I’ve been at the same job 26 years but it is closing down 12/31. I have new employment lined up starting a couple weeks after which offers health insurance at no cost, but if I decline the insurance, I can get an accordingly higher salary.
DH is on his own policy (self-employed) that is great and would have been my obvious choice but Wellmark won’t let him add me and that plan is no longer offered.
If I get my own, I can come out (a little) money ahead if I get a Bronze high deductible plan and stay healthy. If I move up to better plans or take the employer plan, the money is pretty much a wash either way I go (taking into account pre-tax, payroll tax, comparable benefits, etc). The benefit to getting my own is I guess having more control/not having any gaps in coverage between jobs. The benefit to taking employer’s would be it wouldn’t affect me when the premium goes up each year. And I do hope/plan to stay there till retirement.
Anything else I’m not thinking of that should push me one way or the other? I’m an accountant and I feel silly for not being able to come to a conclusion about this.
High deductible is one thing, but check the out of pocket max. In the event of catastrophic illness or accident, that is what you’d be looking at paying.
I don’t know that having as one of the reasons of not having any gaps between employment is a good reason to buy your own coverage and keep it. Since you’re planning on staying there till retirement, this would be just this one time gap. That can be filled with having a short term catastrophic policy, and maybe an option is to just go uninsured, counting on if something major happens, you still could select Cobra after the fact for a few months. That is, if it works that way, I’m not sure. Normally I’d say never to be uncovered. Not sure if you can even get any insurance that starts in three weeks at this point, though. How long do you have to make a choice?
Another thing that stands out to me is that you’re considering the best possible scenario for paying for your own insurance, you stay healthy and barely use it. That’s pretty tough to plan for, and I think I’d plan for the worst. I personally would lean towards company insurance (if they have a decent plan), as health insurance costs just keep rocketing up, it’s nice to have comprehensive insurance where you don’t have to avoid getting care, and if your company pays you more, it’s all going to be taxed anyways.
Another thought is, if your husband loses his insurance for some reason, with company insurance you can generally add a spouse on to the policy for not much additional cost. If you’re paying for your policy, well, then you double it and not likely your company will pay you more. I’m going on pure assumptions here.

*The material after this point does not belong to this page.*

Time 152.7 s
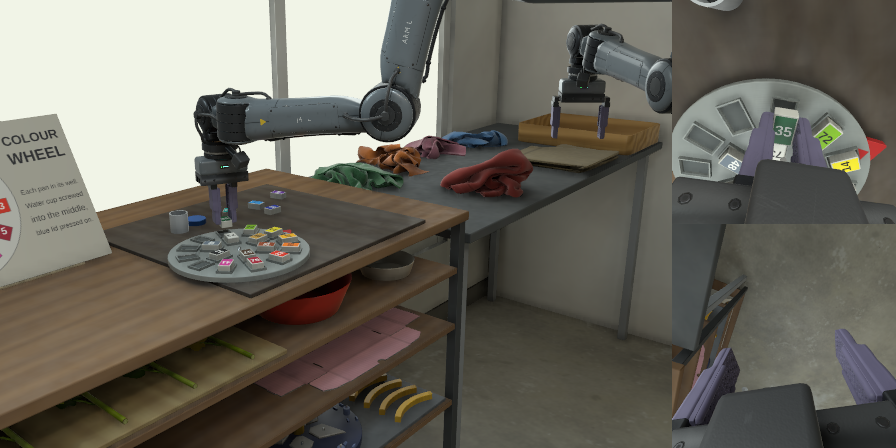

I’m a little wary of the exchange plans. Can’t they change dramatically year to year? How much on an subsidy are you getting with the exchange, if any?
But the biggest issue I have with them is that they generally don’t cover doctors out of state. I live in a rural area on a state line. I can get to 3 great hospitals in 1:00-1:30 - but they are across the state line. The closest good large hospital to me in-state is 2:30 away. This might not affect you, but check to see what doctors are covered under each plan.
To answer a couple of questions, my current plan did provide a place that could get me temporary coverage within a day. And I’d be getting no subsidy on marketplace.
I think you’ve all helped me decide to get the employer insurance. This employment should be quite stable and the premiums are going to go up every year so I’ll make that their problem. I am taking a pay cut (at least to start) so I think I had a mental block about the salary that looked higher lol. I am getting other benefits like remote work, every Friday off, less responsibility, and a retirement plan so all in all it will be a good move for me!
It sounds like you made a great choice (and a better lifestyle with the new job; congratulations!). But another option would have been COBRA’ing your old plan for a while to see how it goes and snoozing the decision.
One can only snooze for a month or so when starting a new job. Then the new employee enrollment window closes, and you will have to wait until next open enrollment period which usually happens in November-December timeframe with coverage starting on January 1 of the following year.
I’m glad you’re going with your employer’s insurance. I would give anything for that! The cheapest policy I could find is $1,000/ month in 2025 and it’s crappy. The premiums have double digit percentage increases every year, too. 2 years, 7 months to go until Medicare, sigh.
In retirement, pre-65 I have access to my employer insurance. For 2025 it will be $900/month (self-only). Not crappy insurance, but not nearly as the good old days 10+ years ago before I started doing high deductible options. My plan has “only” $3600 deductible (waived for preventive care, including mammogram and colonoscopy). The key advantage is that max out of pocket is “only” $6900. Both figures are better than many high deductible plans on the exchange. I’ve not come close yet to meeting the deductible, but it’s nice knowing it (and max oop) is relatively low-ish.
One thing to consider is that if you have your own policy, your husband should be able to deduct the premiums from tax as he is self employed, just like he does his own, as well as potentially using pre-tax money to pay out of pocket expenses via an HSA (if you take a high deductible policy). It doesn’t matter that you are not on his policy. Did you factor that in to the cost comparison?
If an employer is “closing down” as OP suggested, then COBRA may not be available. It is a major issue if your employer goes out of business, though at least the exchange options are available if coverage is lost.